Source code in vllm/model_executor/layers/fusion/quant_activation.py
def as_quantized_activation(
    x: "torch.Tensor | QuantizedActivation", expected_key: QuantKey | None
) -> "QuantizedActivation | None":
    """Validate and narrow a pre-quantized activation for a consumer kernel.

    Returns the QuantizedActivation when x is one whose key matches the
    kernel's declared expected_key, and None when x is a plain tensor (the
    caller quantizes in-kernel). Raises on a key mismatch so a wrongly routed
    activation fails loudly instead of being silently re-quantized.
    """
    if not isinstance(x, QuantizedActivation):
        return None
    assert x.quant_key == expected_key, (
        f"QuantizedActivation key {x.quant_key} != consumer kernel "
        f"input_quant_key {expected_key}"
    )
    return x

expose_input_quant_key(layer, kernel)

Advertise the kernel's pre-quantized input key on the layer, if any.
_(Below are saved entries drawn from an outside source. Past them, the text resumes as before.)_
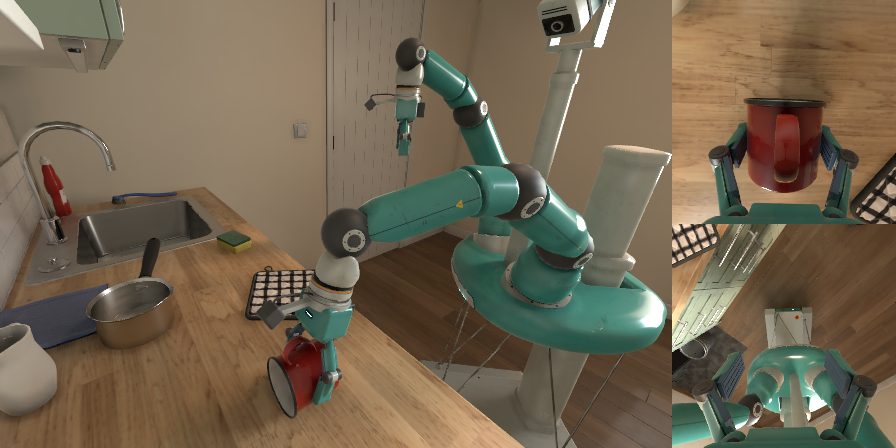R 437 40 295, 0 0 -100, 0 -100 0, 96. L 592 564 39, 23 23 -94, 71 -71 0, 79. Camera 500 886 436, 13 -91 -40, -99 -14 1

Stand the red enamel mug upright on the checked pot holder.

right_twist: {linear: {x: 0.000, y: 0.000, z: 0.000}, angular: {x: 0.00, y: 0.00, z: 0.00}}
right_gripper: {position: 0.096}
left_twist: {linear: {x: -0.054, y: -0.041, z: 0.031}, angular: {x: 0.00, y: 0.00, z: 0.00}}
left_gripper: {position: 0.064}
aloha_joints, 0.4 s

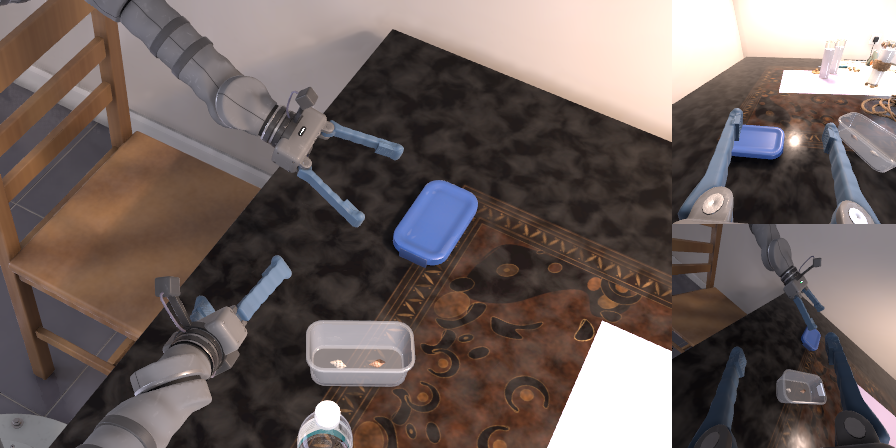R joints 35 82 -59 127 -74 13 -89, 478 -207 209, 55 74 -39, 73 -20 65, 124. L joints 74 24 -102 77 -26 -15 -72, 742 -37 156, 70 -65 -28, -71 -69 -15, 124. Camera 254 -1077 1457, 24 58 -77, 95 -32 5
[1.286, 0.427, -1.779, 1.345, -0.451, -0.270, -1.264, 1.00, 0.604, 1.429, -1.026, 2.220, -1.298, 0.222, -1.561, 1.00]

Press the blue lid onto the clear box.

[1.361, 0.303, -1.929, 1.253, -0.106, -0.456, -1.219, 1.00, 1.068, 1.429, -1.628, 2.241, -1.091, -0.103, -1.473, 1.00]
This is the bridge from a kernel's input_quant_key() to the layer.input_quant_key attribute that fusion call sites read. The attribute is left unset when the kernel quantizes its own input, so non-supporting backends never receive a QuantizedActivation.
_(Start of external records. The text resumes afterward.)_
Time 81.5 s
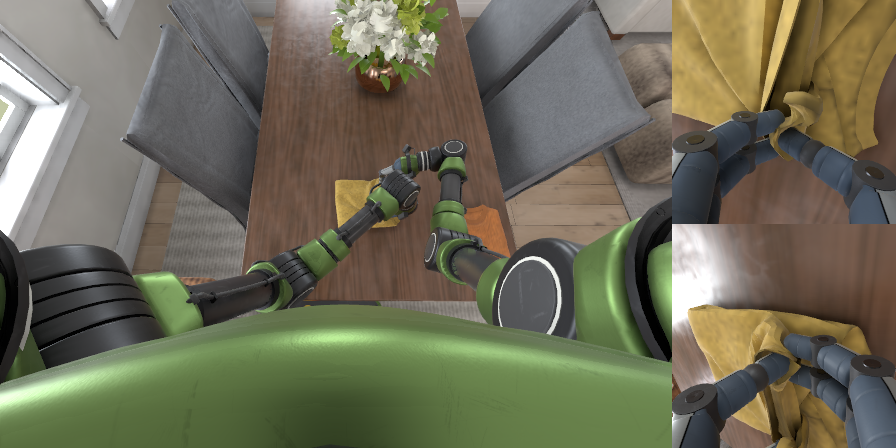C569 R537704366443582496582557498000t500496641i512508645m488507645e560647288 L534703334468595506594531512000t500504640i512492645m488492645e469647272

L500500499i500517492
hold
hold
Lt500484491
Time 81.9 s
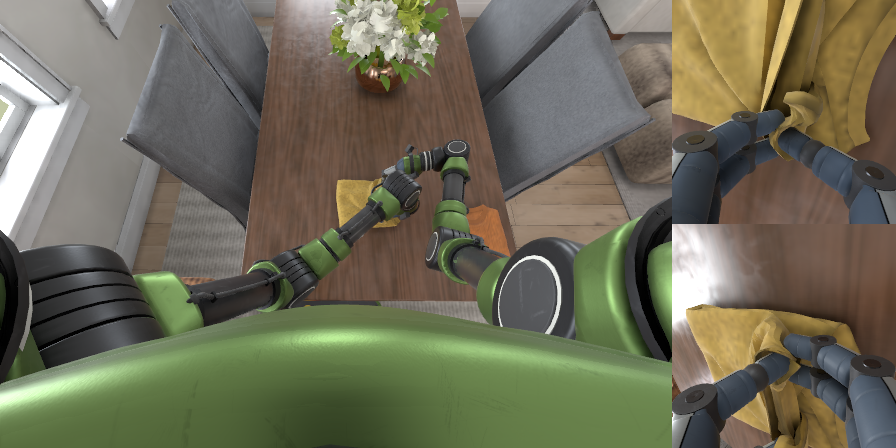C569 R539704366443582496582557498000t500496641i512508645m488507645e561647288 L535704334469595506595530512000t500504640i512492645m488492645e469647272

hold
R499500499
TODO(mgoin): Producers also need the consumer's quantization scales (e.g. static input scale, global scale). Expose those here as well so producers do not reach into kernel-specific layer attributes.

Source code in vllm/model_executor/layers/fusion/quant_activation.py
def expose_input_quant_key(layer: torch.nn.Module, kernel) -> None:
    """Advertise the kernel's pre-quantized input key on the layer, if any.

    This is the bridge from a kernel's input_quant_key() to the
    layer.input_quant_key attribute that fusion call sites read. The attribute
    is left unset when the kernel quantizes its own input, so non-supporting
    backends never receive a QuantizedActivation.

    TODO(mgoin): Producers also need the consumer's quantization scales (e.g.
    static input scale, global scale). Expose those here as well so producers
    do not reach into kernel-specific layer attributes.
    """
    key = kernel.input_quant_key()
    if key is not None:
        layer.input_quant_key = key